Guide to the Lament Psalms

Guide to the Lament Psalms December 23, 2014

What is your best guide to reclaiming biblical Lament for the church? I’ve been doing a good bit of work on biblical Lament in recent months. I have two publications, which are substantially the same, that will be coming out later next year called “Following the “Man of Sorrows” – Jesus’ Path toward Openheartedness for Survivors of Sexual Trauma: A Reflection on Embodiment and the Practice of Lament” (ch. in a forthcoming Moody Press book edited by Andrew Schmutzer) and “Following the “Man of Sorrows” – Discipleship of the Openhearted: A Reflection on Embodiment and the Practice Lament” (Bulletin of Ecclesial Theology).

So, needless to say, I was excited to see on the tables in the Eerdmans book stall at SBL back in November the new book by no less than Bruce K. Waltke along with James M. Houston and Erika Moore The Psalms as Christian Lament. Michael posted about the book just this past week in fact.

But I must say I was mystified by their excessive and over-the-top and baseless critique of Walter Bruggemann’s work on the Lament Psalms, who himself has just published another book on the Psalms this year with Brent A. Strawn From Whom No Secrets Are Hid: Introducing the Psalms. It is in many cases a rehearsal of his nearly work. So while there’s not much new here, for those uninitiated into Bruggemann’s writings on the Psalms of Lament, this is a great place to start.

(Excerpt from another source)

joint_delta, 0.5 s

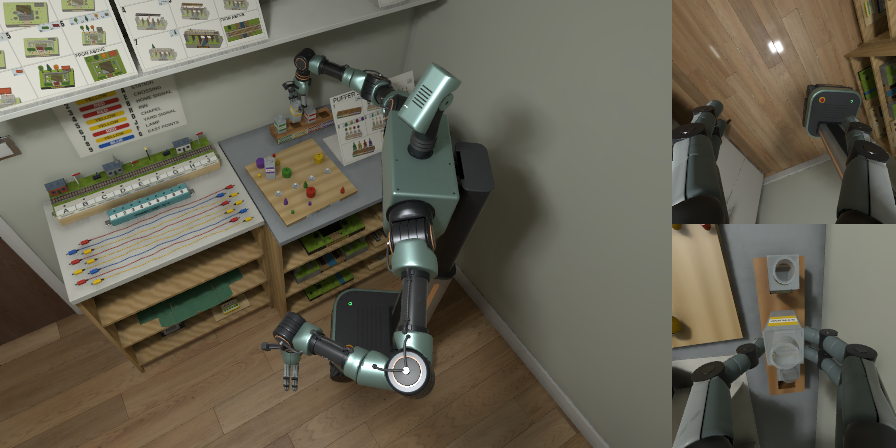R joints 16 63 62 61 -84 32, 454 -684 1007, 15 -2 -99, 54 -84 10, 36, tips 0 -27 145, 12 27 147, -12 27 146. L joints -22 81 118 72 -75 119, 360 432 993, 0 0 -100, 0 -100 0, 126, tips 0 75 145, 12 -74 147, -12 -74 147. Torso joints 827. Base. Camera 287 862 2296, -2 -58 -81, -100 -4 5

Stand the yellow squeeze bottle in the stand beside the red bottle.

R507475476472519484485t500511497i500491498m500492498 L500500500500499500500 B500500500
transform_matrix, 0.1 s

Under the heading “Lament in a Post-Critical Culture” the authors of The Psalms as the Christian’s Lament come out swinging hard at Brueggmann and “his students” who they think have spoken “blasphemy” with their interpretation of the Lament Psalms. Apparently anthorpological insights from the likes of Kieregaard, Freud and Ricoeur, to name a few, somehow pervert the message of the Psalms rather than disclose it. Reference is specifically made to Brueggmann’s dependence on Ricoeur for the structure of the Psalms being a movement from orientation to disorientation to re-orientation. For Waltke and the lot this is nothing short of a “revolt against biblical orthodoxy”. And a “tool of subversion to destroy covenantal faith between God and humankind” (4).

I  find this critique not only unwarranted, but also mean spirited and lacking in Christian charity. What’s more its just wrong! First, Bruggemann’s dependence on philosophy and psychology has opened an insight into the power and relevance of Lament in a culture that does little Lamenting, but desperately needs to. There is nothing unorthodox about the true observations found in sources no matter their context or deficiencies. What kind of model of wisdom are Waltke the others using that prohibits a thick reading of biblical texts in light of resources in the humanities and sciences?  HurtingwithGodRevisions2.pdf

Second, they in fact do not show how Brueggmann’s readings of the Lament Psalms are unorthodox or have destroyed the concept of covenant relationship. They only vaguely speak of Bruggemann’s view that the Lament Psalms, addressed as they are to God, bring forth a demand that he live up to his side of the covenant relationship. How exactly that is turned into an attempt to destroy the covenant is bizarre since it seems very much based on the covenant and God’s hesed. The critique is the worst kind of baseless grenade lobbing effort I’ve seen in a long time.

Having read this section, brief as it was, made me little interested in whatever else they may have to say.

I would point you away from The Psalms as Christian Lament to a far better book on the importance of Lament for Christian worship: Glenn Pemberton’s Hurting with God: Learning to Lament with the Psalms. It is rich and personally connected both in exegetical insight and in pastoral application.